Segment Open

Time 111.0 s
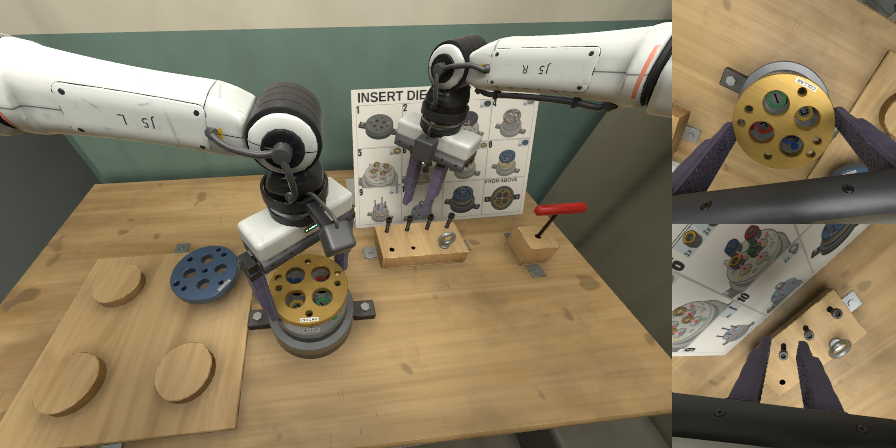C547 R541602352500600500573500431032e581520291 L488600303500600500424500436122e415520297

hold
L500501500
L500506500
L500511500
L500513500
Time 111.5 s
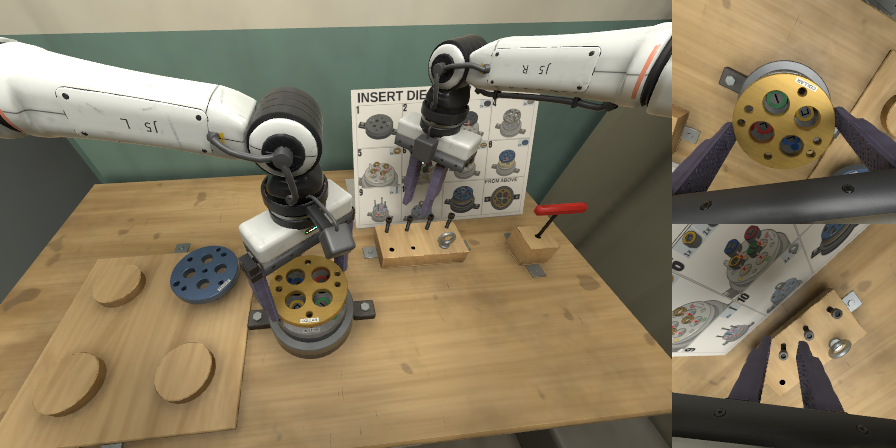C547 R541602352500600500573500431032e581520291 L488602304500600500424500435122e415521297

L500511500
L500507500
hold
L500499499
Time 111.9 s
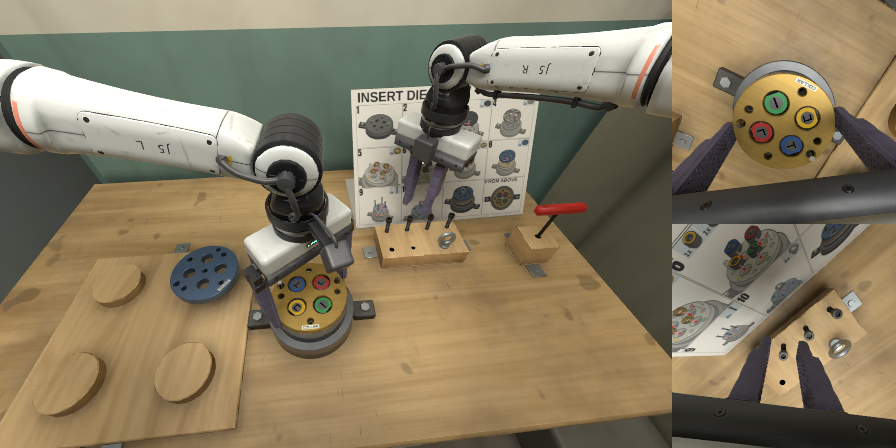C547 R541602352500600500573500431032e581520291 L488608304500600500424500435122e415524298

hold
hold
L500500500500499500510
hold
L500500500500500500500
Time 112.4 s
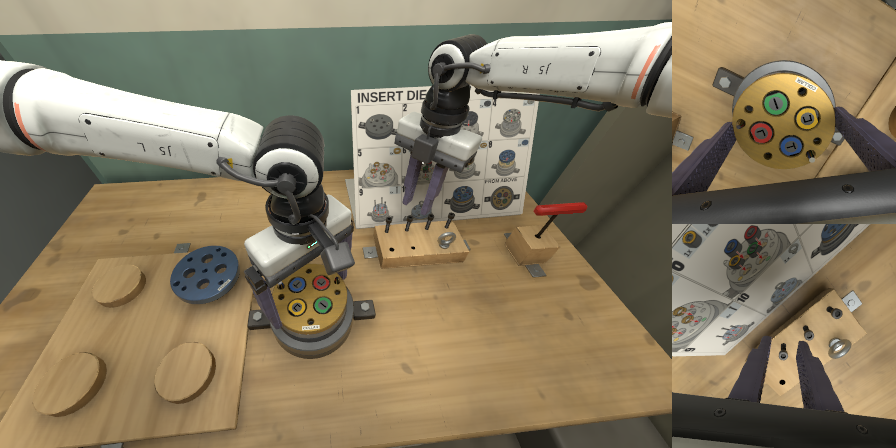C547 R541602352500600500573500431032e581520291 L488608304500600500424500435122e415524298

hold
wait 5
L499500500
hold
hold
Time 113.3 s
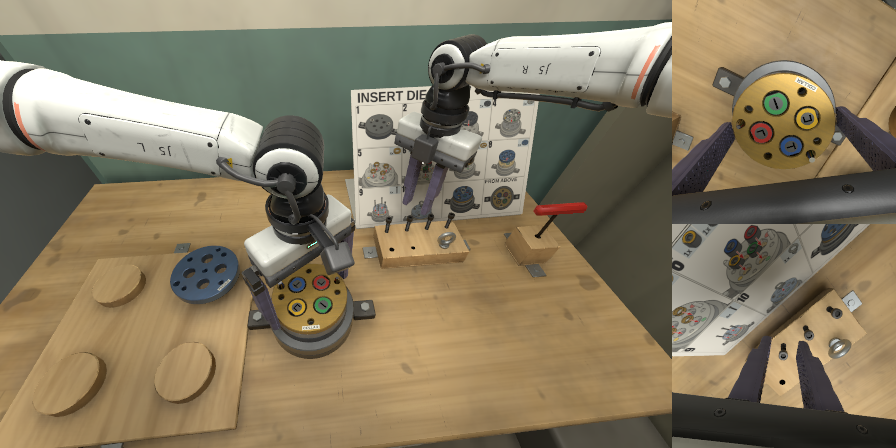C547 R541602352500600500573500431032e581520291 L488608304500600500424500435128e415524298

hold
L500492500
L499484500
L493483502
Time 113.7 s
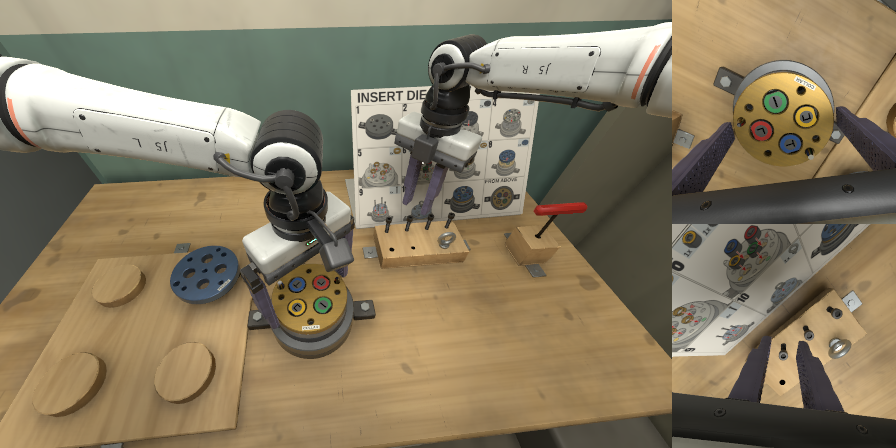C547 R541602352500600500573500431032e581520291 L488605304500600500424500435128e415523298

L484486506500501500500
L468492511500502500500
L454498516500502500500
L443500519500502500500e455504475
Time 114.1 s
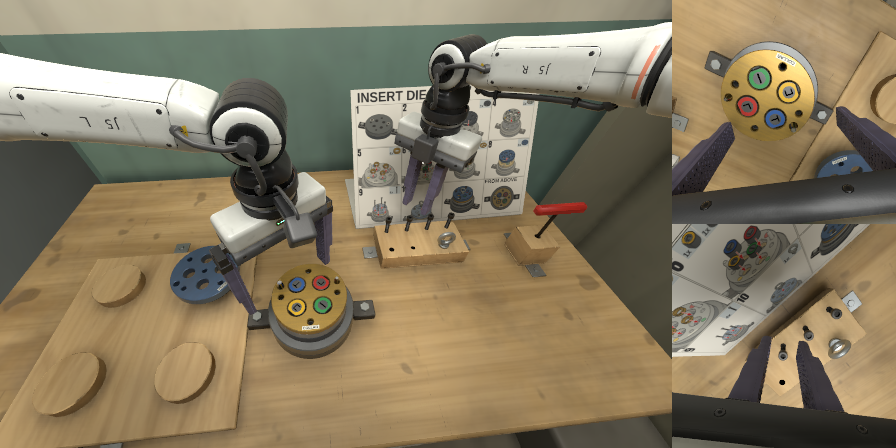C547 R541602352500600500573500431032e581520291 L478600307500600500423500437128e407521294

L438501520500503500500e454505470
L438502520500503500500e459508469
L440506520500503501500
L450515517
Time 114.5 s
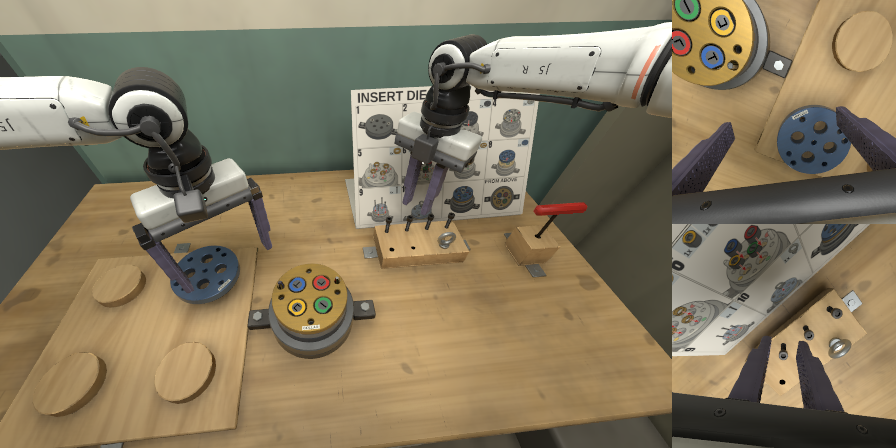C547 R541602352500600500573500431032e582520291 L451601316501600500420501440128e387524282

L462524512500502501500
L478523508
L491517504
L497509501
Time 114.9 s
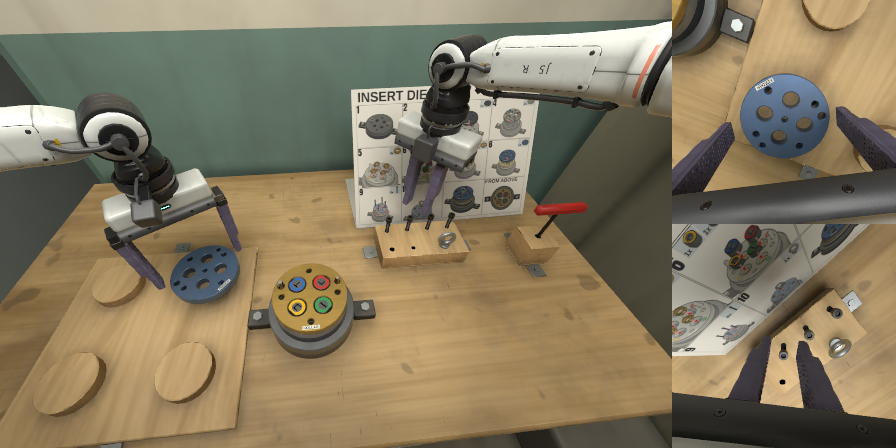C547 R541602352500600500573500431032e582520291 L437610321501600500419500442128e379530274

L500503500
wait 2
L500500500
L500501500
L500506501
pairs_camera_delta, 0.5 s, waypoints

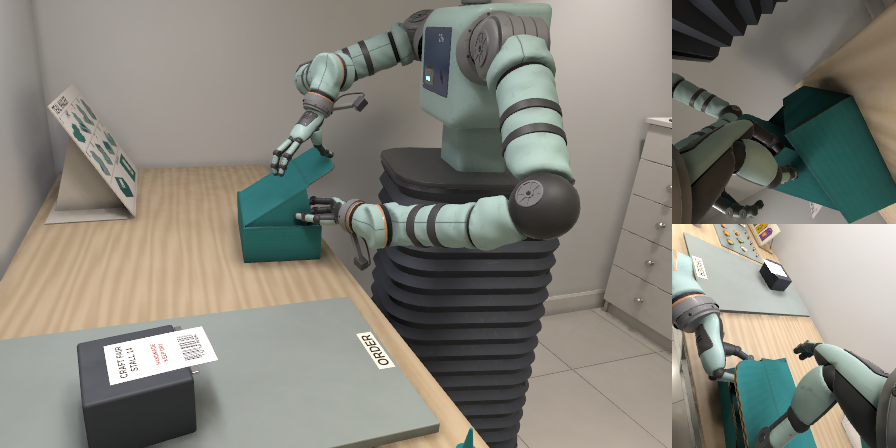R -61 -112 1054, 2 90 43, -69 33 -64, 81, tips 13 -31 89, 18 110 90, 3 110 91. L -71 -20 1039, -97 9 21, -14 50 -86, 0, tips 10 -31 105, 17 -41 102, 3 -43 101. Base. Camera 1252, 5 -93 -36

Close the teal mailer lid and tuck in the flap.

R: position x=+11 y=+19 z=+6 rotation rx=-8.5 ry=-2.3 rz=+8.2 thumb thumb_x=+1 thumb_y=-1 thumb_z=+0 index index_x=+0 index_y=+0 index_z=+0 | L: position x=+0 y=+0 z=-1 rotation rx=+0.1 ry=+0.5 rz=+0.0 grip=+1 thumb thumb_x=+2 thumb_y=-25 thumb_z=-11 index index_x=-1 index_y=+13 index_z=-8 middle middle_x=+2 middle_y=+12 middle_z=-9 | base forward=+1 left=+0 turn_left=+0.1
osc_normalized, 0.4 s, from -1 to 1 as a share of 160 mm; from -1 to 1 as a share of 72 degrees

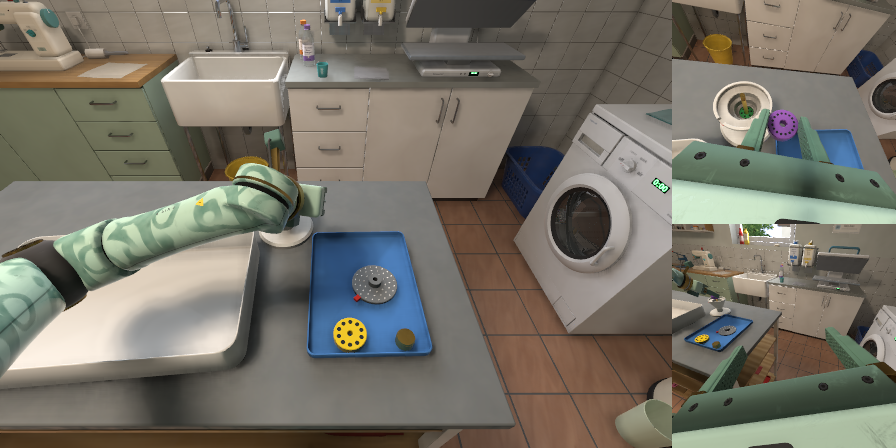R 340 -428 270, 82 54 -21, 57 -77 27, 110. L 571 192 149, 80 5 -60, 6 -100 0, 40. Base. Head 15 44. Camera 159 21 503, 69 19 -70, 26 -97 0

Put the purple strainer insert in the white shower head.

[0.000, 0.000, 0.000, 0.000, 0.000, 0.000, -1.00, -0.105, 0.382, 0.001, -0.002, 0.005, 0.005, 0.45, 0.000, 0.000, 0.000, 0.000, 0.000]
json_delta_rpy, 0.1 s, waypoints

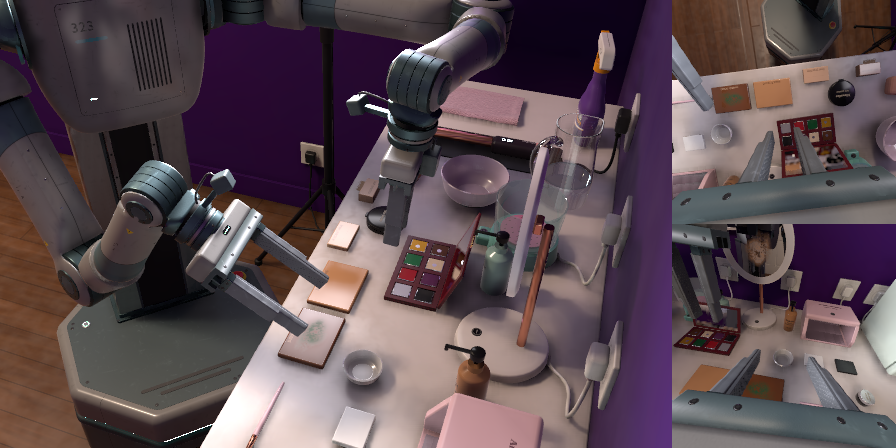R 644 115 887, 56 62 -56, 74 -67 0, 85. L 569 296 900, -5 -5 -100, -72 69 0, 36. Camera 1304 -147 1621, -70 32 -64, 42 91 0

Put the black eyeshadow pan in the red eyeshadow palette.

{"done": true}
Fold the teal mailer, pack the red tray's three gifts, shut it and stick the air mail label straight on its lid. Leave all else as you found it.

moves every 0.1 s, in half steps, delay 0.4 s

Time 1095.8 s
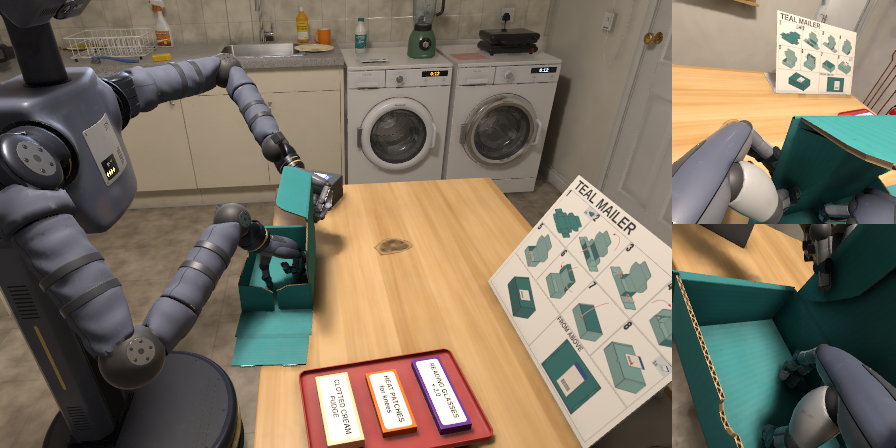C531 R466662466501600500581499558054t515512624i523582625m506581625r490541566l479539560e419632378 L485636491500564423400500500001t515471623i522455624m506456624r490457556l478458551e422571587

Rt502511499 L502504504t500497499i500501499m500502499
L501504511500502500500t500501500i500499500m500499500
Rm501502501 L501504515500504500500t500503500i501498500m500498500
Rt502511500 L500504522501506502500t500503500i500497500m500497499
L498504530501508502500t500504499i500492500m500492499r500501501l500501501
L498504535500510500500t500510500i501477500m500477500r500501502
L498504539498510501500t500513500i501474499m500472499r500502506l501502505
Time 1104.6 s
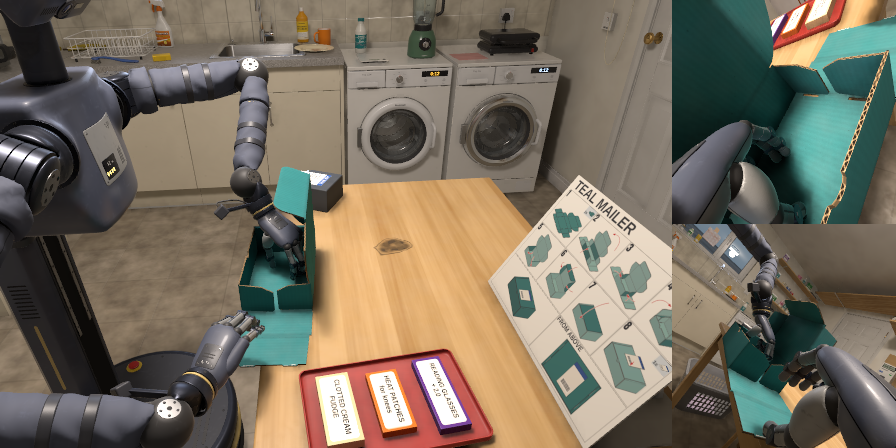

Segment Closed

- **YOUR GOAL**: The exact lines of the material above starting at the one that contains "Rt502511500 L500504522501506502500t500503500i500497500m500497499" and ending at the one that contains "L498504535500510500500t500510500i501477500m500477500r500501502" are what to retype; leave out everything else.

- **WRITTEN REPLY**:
Rt502511500 L500504522501506502500t500503500i500497500m500497499
L498504530501508502500t500504499i500492500m500492499r500501501l500501501
L498504535500510500500t500510500i501477500m500477500r500501502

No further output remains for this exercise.